Premmeln heißt das Wort also. Was sagt denn Google dazu? Google kennt das Wort 1. im Zusammenhang mit Hamstern: „Generell so kleine Hamster, denen wird halt schneller kalt als so dicken Premmeln.“ 2. im Zusammenhang mit Männern: „Aber wir Männer werden glaube ich eh schneller alt – wenn ihr Frauen nochmal auf die Tanzfläche geht liegen wir schon in der Kiste oder premmeln, dass wir nach Hause wollen.“ 3. im Zusammenhang mit Christine Wisemann, einer geborenen Premmeln und zwar zu einer Zeit, als man noch geboren schrieb. 4. Im Zusammenhang mit Computern: „Will damit nicht daran zweifeln dass du das Ding in den Slot premmeln kannst.“

Ja, und das war es im Großen und Ganzen. Was aber tun, wenn man doch genau weiß, dass premmeln ein Verb ist (das Nomen dazu offensichtlich: Premmelei) und weder ein korpulentes Nagetier noch die Quengelei eines erschöpften Partybesuchers (männlich) oder die forcierte Lösung eines Rechnerproblems?
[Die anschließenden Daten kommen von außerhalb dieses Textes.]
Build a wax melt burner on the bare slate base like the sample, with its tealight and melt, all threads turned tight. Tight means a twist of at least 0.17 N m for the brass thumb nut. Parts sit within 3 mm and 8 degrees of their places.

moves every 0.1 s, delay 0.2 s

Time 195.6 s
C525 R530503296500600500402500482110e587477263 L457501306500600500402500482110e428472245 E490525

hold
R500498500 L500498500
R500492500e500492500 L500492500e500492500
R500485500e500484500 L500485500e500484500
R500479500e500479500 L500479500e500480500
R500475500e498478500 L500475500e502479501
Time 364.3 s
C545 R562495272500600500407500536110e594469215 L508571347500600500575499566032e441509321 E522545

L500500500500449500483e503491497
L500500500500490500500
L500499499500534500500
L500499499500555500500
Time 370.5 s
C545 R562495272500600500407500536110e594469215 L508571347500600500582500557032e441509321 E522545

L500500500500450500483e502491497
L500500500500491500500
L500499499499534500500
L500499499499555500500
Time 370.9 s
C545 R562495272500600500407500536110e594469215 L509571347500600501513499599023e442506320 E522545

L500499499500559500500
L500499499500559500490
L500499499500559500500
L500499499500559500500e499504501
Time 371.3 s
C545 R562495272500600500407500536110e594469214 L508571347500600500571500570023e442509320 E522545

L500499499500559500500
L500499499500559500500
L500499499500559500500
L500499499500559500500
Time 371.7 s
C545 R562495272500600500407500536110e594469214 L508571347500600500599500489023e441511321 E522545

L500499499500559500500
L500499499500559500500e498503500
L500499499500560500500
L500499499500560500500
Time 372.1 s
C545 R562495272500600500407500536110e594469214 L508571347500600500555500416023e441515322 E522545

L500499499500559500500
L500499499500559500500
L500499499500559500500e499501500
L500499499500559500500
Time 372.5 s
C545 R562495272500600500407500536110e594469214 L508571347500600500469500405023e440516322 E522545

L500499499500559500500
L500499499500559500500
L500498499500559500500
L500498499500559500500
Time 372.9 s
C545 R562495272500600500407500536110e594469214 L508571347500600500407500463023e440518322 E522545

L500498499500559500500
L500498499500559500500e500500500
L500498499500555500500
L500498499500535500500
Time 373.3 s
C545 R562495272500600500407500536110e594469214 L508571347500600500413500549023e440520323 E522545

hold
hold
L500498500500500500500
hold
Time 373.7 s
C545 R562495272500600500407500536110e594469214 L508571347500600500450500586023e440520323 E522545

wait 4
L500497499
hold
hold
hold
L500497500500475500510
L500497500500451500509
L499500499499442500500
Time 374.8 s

Und? Also? Premmeln heißt glasklar, es sich gut gehen zu lassen. Wer sich vornahm, jetzt aber zu premmeln, steckte sich eine ins Gesicht und trank eine Tasse Tee mit Milch und Zucker. Die Kinder verzehrten ein Vanillekipferl. Allseits wurden die Füße auf bequeme Höckerchen gelegt. Nein, premmeln ist nicht dasselbe wie genießen. Genießen ist ohnehin nicht schön strengen Sinne, wie der Kontrast zwischen einem scharfen s und dem stimmhaften Wohllaut von m und l bereits klarstellt. Tatsächlich ist es aber so, dass man sich schon etwas einfallen lassen muss, um ein von aller Welt verleugnetes, quasi illegales Wort im Umlauf zu halten.